— Zaraz wrócę, tylko kilka słów powiem moim ludziom — rzekła Aime Joubert i wyszła.
Okna kantoru poczty były od ulicy Enghien, Aime Joubert zauważyła, że okienko, przy którem odbierać będą list z adresem I. J.: K. 50, znajduje się obok matowej szyby, że zatem stać może przy niem.
— Słuchajcie — rzekła do Galoubeta, Sylwana Cornu i dwóch innych — wyznaczę wam miejsca, z których macie nie odchodzić pod żadnym pozorem, dopóki was sama zluzuję.
— Bardzo dobrze.
— Wy, Galoubet i Sylwanie — mówiła dalej agentka — stańcie przed oknem i pilnie patrzcie i słuchajcie. Kiedy trzy razy uderzę w szybę matową, będzie to znak, że człowiek, który przyszedł po list z Anglji, odebrał go i odchodzi. Zaraz jeden z was przywoła dwóch agentów, którzy przez cały dzień siedzieć będą w karetce naprzeciw kantoru. Ja zaraz wyjdę za tym człowiekiem i wam go wskażę.

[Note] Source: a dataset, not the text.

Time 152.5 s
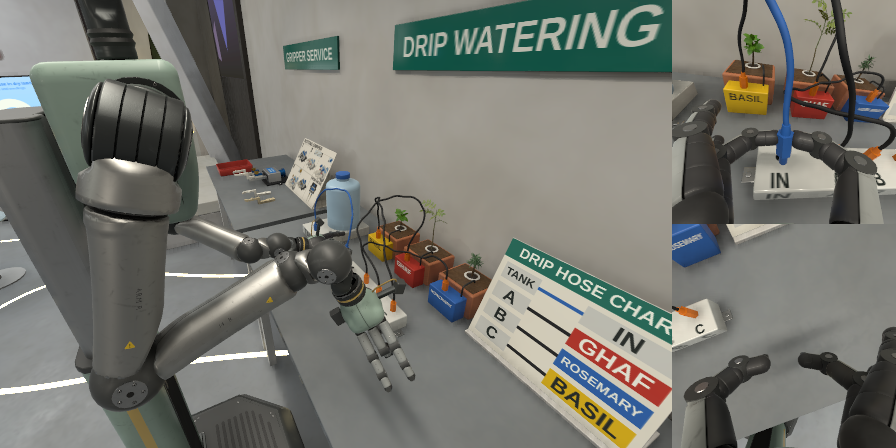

— Bardzo dobrze zrozumieliśmy — rzekł Galoubet — trzy razy pani w szybę zapuka.
— A nam dadzą znak — dodał jeden z posiłkowych agentów — wysiądziemy z karety i schwytamy człowieka, którego nam pani wskaże...
— Tak. Wynajmijcie czemprędzej karetkę na godziny i każcie jej stać tutaj.
Jeden z agentów pobiegł i sprowadził karetkę czteroosobową, poczem wsiadł do niej w raz z kolegą. Rozstawiwszy swych ludzi, jak chciała. Aime Joubert wróciła do kantoru i stanęła przy urzędniku, obok okienka, do którego przyjść miano po list z Londynu.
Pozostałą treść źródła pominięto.